Toujours accroupi, Rand regarda autour de lui tandis que le forgeron s’éloignait. La première fois qu’il voyait vraiment ce qu’était devenu le village. Maître Luhhan avait raison, et ce que le jeune homme découvrit ne l’étonna pas – une surprise en soi, en un certain sens. Si les villageois fouillaient toujours les ruines de leurs maisons, ils n’étaient déjà plus sous le choc et leur détermination légendaire revenait au galop. Mais s’ils avaient vu des Trollocs, avaient-ils distingué le cavalier noir ? Et senti sa haine ?

Voyant Nynaeve et Egwene sortir de la maison, le jeune homme se leva d’un bond. Du moins, il essaya. Les jambes en coton, il tituba et manqua s’étaler face contre terre.

La Sage-Dame ne daigna pas lui accorder un regard et s’agenouilla près de la civière.
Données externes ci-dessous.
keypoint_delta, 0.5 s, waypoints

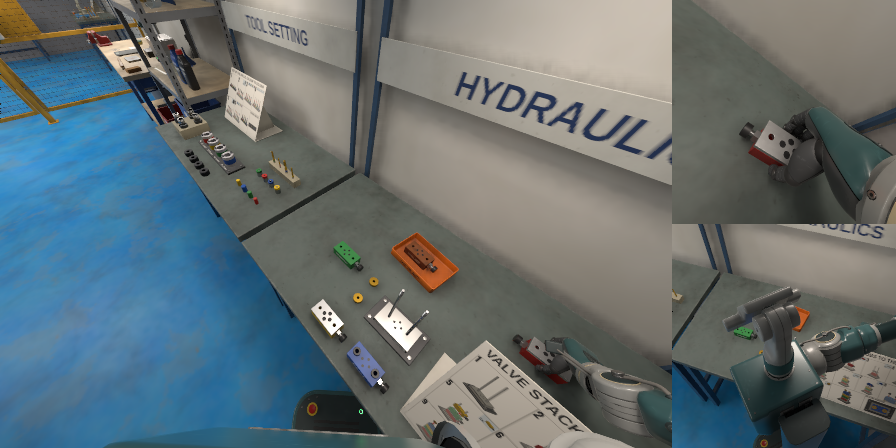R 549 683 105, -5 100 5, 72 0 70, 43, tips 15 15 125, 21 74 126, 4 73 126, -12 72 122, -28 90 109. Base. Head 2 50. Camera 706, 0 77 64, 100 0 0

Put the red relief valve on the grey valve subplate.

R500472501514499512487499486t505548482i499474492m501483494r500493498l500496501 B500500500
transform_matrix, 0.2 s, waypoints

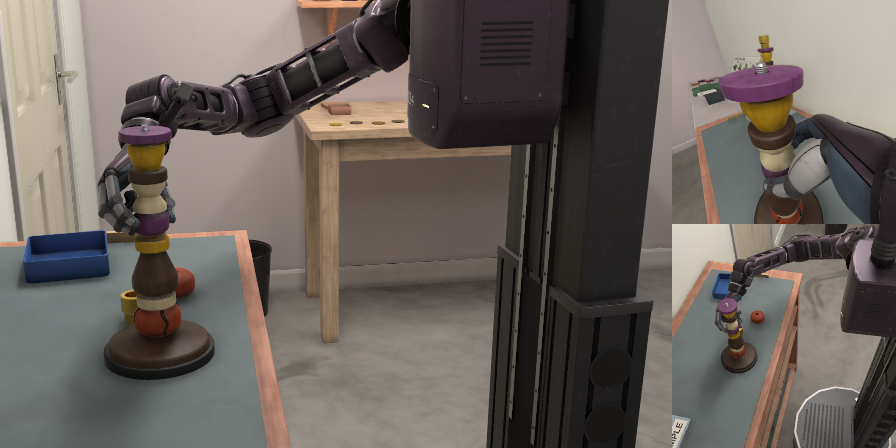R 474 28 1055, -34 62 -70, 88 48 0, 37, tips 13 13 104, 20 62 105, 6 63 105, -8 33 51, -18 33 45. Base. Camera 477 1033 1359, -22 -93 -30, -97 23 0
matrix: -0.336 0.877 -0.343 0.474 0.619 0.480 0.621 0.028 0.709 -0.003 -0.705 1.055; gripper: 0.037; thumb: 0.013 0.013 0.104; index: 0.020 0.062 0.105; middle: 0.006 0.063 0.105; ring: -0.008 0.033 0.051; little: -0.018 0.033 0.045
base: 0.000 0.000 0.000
Les joues et la robe encore plus sales que celles d’Egwene, elle aussi avait les yeux cernés… et les mains mystérieusement propres.

Après avoir palpé le front de Tam, elle lui souleva les paupières, fronça les sourcils, descendit la couverture et écarta le pansement pour examiner la blessure. Remettant le bandage en place trop vite pour que Rand puisse voir l’évolution de la plaie, elle soupira, remonta la couverture jusqu’au menton de Tam – un geste plein de tendresse, comme si elle bordait un enfant pour la nuit.

— Je ne peux rien faire, dit-elle. (Pour se relever, elle dut s’aider en posant les mains sur ses genoux.) Désolée, Rand…

Sonné, le jeune homme regarda la Sage-Dame retourner vers la maison. Puis il sortit de son hébétude, la rattrapa et la força à se tourner vers lui.

— Il est mourant ! cria-t-il.

— Je sais…

Deux mots pour une condamnation à mort sans appel.

— Vous devez faire quelque chose ! La Sage-Dame ne peut pas laisser mourir un homme !

Un chagrin infini voila le regard de Nynaeve. Mais ça ne dura pas, et elle redevint en un clin d’œil une femme d’acier aux yeux glaciaux.

— C’est vrai, je suis la Sage-Dame… Je sais ce que peuvent faire mes potions, et j’ai appris à voir quand il était trop tard pour qu’elles agissent. S’il y avait un espoir, tu crois que je resterais les bras ballants ? Mais c’est fini, Rand. Il est perdu, et d’autres blessés ont besoin de moi. Des gens que je peux encore sauver.

— Je l’ai amené ici aussi vite que possible…

Même si le village était en ruine, la Sage-Dame avait jusque-là continué à incarner l’espoir. Mais la partie était jouée, et il avait perdu.

— Je sais… (Nynaeve effleura la joue de Rand.) Tu n’y es pour rien. Personne n’aurait fait mieux, à ta place. Désolée, mais d’autres malheureux m’attendent. Nos problèmes ne font que commencer, j’en ai peur…

Pétrifié, Rand regarda la jeune femme entrer dans la maison et refermer la porte derrière elle. Nynaeve ne l’aiderait pas, c’était tout ce qu’il retenait de ce dialogue.

Quand Egwene se jeta dans ses bras et l’enlaça, il recula d’un pas, déséquilibré par l’impact. Dans d’autres circonstances, l’étreinte de la jeune fille, incroyablement vigoureuse, lui aurait arraché un cri de douleur. Là, il resta inerte, le regard rivé sur la porte qui venait en se refermant de sonner le glas de ses espoirs.

— Je suis navrée…, souffla Egwene contre sa poitrine. Au nom de la Lumière, j’aimerais pouvoir faire quelque chose !

Comme un automate, Rand l’enlaça à son tour.

— Je sais… Mais moi, je dois agir ! Je ne peux pas le laisser… le laisser…

Rand ne put pas finir sa phrase. Bouleversée, Egwene le serra encore plus fort.

— Egwene ! cria Nynaeve dans la maison. J’ai besoin de toi ! Et lave-toi encore une fois les mains !

La jeune fille se dégagea des bras de Rand.

— Je dois y aller !

— Egwene !

Rand crut entendre son amie sangloter tandis qu’elle se détournait de lui. Puis elle s’éloigna, le laissant seul à côté de la civière. Un instant, il baissa les yeux sur Tam et mesura l’étendue de son impuissance. Mais il se ressaisit très vite.